10. If your readers knew you in person, would they like you more or like you less?
I would hope better. It’s the personal interaction and the real laughter that I thrive on.
11. Do you have a job?
I am raising 3 kids, so yes. Paying job? No.
12. If someone offered you a decent salary to blog full-time without restrictions, would you do it?
Hell yes! Where do I sign-up for that kind of sweeeeet deal??
13. Which blogger do you want to meet in real life?
Well, we do have dinner plans with Buzz and Pat set up for sometime between “as soon as we can” and “we really need to”. Which of course would get us a meeting with Buddha and Valley. Oh hell, I want to meet all of you. What the hell, we’re selling the place. Party at our house! Wooooot!
14. Which bloggers have you made out with?
15. Do you usually act like you have more money or less money than you really have?
Nope. I put my poor, unemployed ass out there for all to see. (So to speak.)
16. Does your family read your blog?
Just Clint. I don’t care if they do, they just don’t know (or care) about it.
17. How old is your blog?
In blog years, almost 8. In human years, she will celebrate her 1 year birthday on July 5th.
18. Do you get more than 1000 page views per day? Do you care?
I SO don’t look at my own page 1000 times a day. That’s insane. Oh. What? You mean do I get other people looking at it that often? I dunno. You tell me how often you come here and we’ll do the math.

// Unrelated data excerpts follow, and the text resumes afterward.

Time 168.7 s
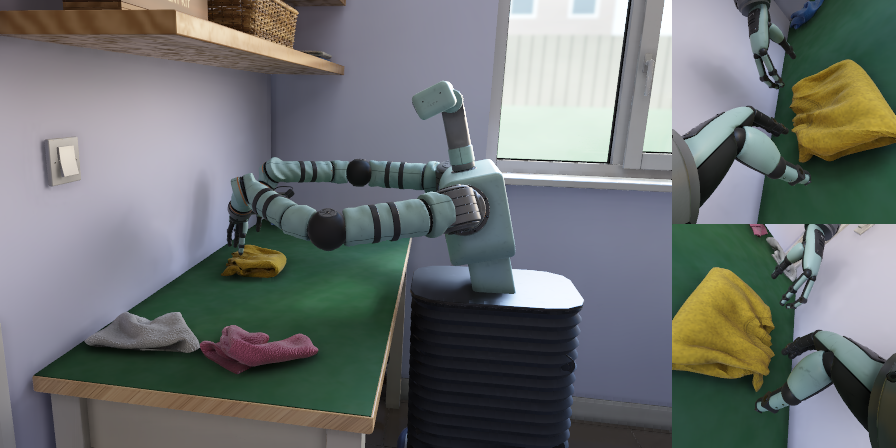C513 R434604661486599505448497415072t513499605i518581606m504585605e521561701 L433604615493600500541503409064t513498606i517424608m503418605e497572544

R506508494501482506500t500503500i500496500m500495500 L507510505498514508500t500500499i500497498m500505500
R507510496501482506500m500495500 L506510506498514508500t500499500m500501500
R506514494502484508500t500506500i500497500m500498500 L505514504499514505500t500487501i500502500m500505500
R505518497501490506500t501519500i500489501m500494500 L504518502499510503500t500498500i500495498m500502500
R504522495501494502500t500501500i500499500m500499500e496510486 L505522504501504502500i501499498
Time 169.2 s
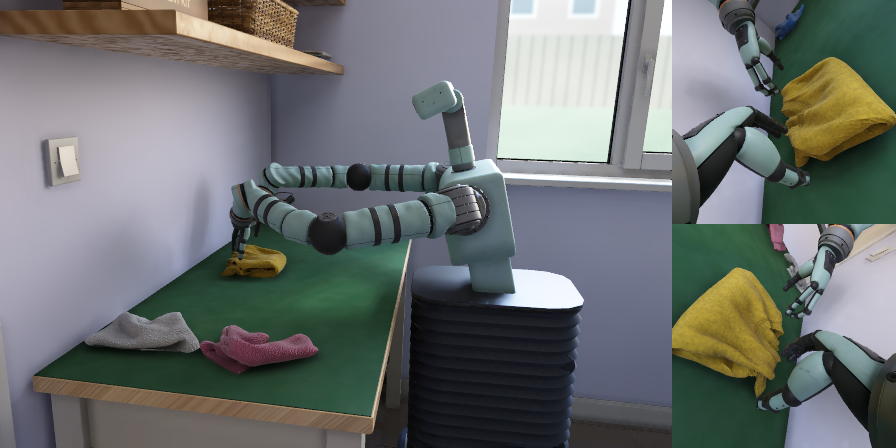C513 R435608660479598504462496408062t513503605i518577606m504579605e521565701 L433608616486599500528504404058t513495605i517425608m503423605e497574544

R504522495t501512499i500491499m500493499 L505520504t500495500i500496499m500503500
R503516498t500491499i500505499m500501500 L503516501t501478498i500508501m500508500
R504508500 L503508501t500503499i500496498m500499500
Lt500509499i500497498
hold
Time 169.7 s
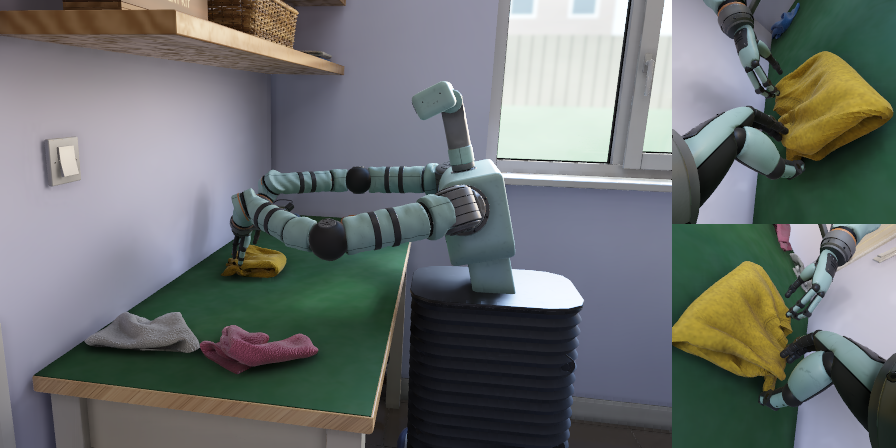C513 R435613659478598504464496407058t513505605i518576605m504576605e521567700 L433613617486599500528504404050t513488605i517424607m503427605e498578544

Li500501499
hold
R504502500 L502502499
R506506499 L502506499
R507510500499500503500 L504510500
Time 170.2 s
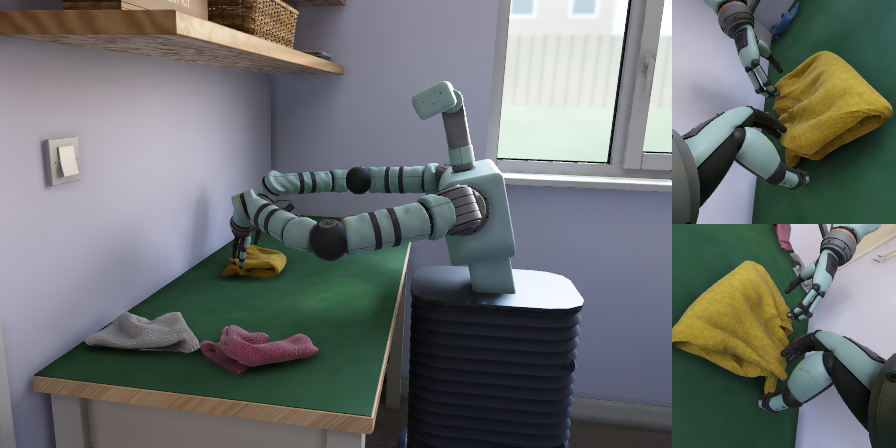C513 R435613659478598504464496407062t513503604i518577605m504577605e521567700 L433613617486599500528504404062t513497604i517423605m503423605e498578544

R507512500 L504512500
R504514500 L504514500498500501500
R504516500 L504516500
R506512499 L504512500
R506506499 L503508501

19. Do you have another secret blog in which you write about being depressed, slutty, or a liar?
Nope. I can be a depressed, slutty liar right here, baby.
20. Have you ever given another blogger money for his/her writing?
Uhh, no. Does that make me a bad person? Is that like not tipping your server? Crap. Thanks for the guilt, buddy.
21. Do you report the money you earn from your blog on your taxes?
My what from my where? How the hell did I miss out on this “getting paid to blog” deal??!! I want in on that . Anyone? Anyone?
22. Is blogging narcissistic?
Nope. It just all about me.
I write because I love to write. If you read, I so love that. If you don’t, well, I write because I love to write. (The instant feedback–good or bad–helps me get a sense of what people like, though.)
23. Do you feel guilty when you don’t post for a long time?
Not really. Okay, sometimes. Yes. So what? Not because I think anyone at all is out there missing it,but because I promised myself I would write everyday to make it a habit while I am writing my book. So, guilt…yes. But not for the reasons you may be asking.
24. Do you like John Mayer?
Is he related to Oscar Meyer? Because he is a real weinee!
25. Do you have enemies?
Well, it depends on whether or not you are counting the National and local PTA’s. If not, not any that I know of. If so, don’t tell me. It’ll make me cry. Or piss me off. Neither is pretty.
26. Are you lonely?
In a house with 3 kids on summer break? HAHAHAHAHAH HEHEHEHE HAHAHAHAHA Oh.My.God. That is hysterical. Lonely? I long for lonely.
27. Why bother?
Because it is there and because I can.